If you are a broker looking for agents, have I got a post for you!
I spent the last three weeks broker shopping and I'd like to share what worked for me (and what didn't) while it's still fresh in my memory.
For the purposes of this post, I'm going to say that I started with 150 potential brokers in my area and I want to narrow that down to 1.
The biggest factor in getting on my short list of brokers was the broker's website. Does that seem shallow? Good, because it is shallow. We are in a shallow industry where you have to sell yourself in the first 30 seconds to potential clients.
- If I go to your site and the content is set to be viewed on a 640 x 480 monitor, I'm out. What is this, the 90s?

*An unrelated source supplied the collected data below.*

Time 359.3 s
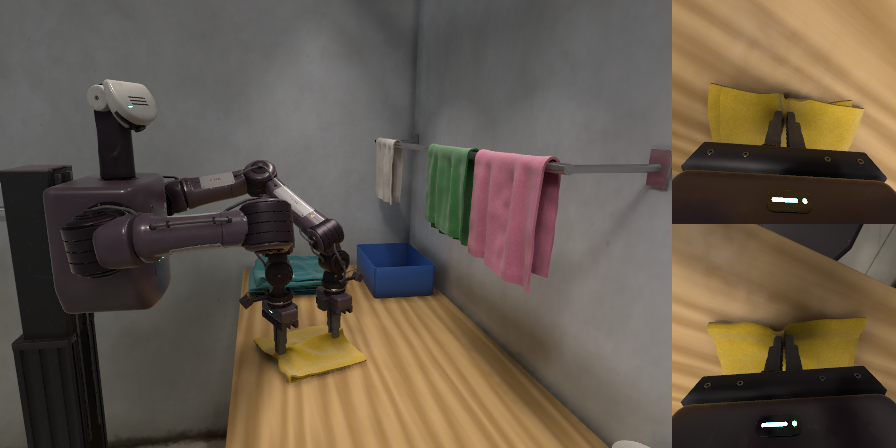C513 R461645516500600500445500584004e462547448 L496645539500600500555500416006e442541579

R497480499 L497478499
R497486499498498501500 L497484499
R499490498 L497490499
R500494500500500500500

- If your color palette make's my teeth hurt, I'm gonna pass. Bright green is not your friend.
- Pictures of grandkids, kittens, or grandkids holding kittens are awesome, but not on your home page.
Unless you have a high Amish client base, your web presence is vital as a first point of contact to customers. I can't be associated with a broker that doesn't appear to know how to hire someone to make a decent website.
So let's say I started with 150 potential brokers in my area. After looking at websites I'm down to 20. Yes, it is that big of a deal.
What's next? Information. You have it, I need it.
I don't have time to interview with 20 brokers to find a fit. So I'm going to look at the careers or agents section of these 20 websites that I like to see if I can get information to help me decide who I want to interview with. You do have a career section on your site, right? Oops, we're down to 10 brokers.
All agents have specific things they are looking for in a broker. New agents want training and systems that allow them to hit the ground running (or at least walking briskly). Experienced agents want a good commission and to be left alone. You can't be all things to all agents, but if you give me a general idea of what you can do for me, what I can do for you and what your company specialties are, it will go a long way towards us not wasting each other's time. Think back to when you were an agent and you would take your list of questions to an interview with a broker. Now see how many of those questions you can answer on your website.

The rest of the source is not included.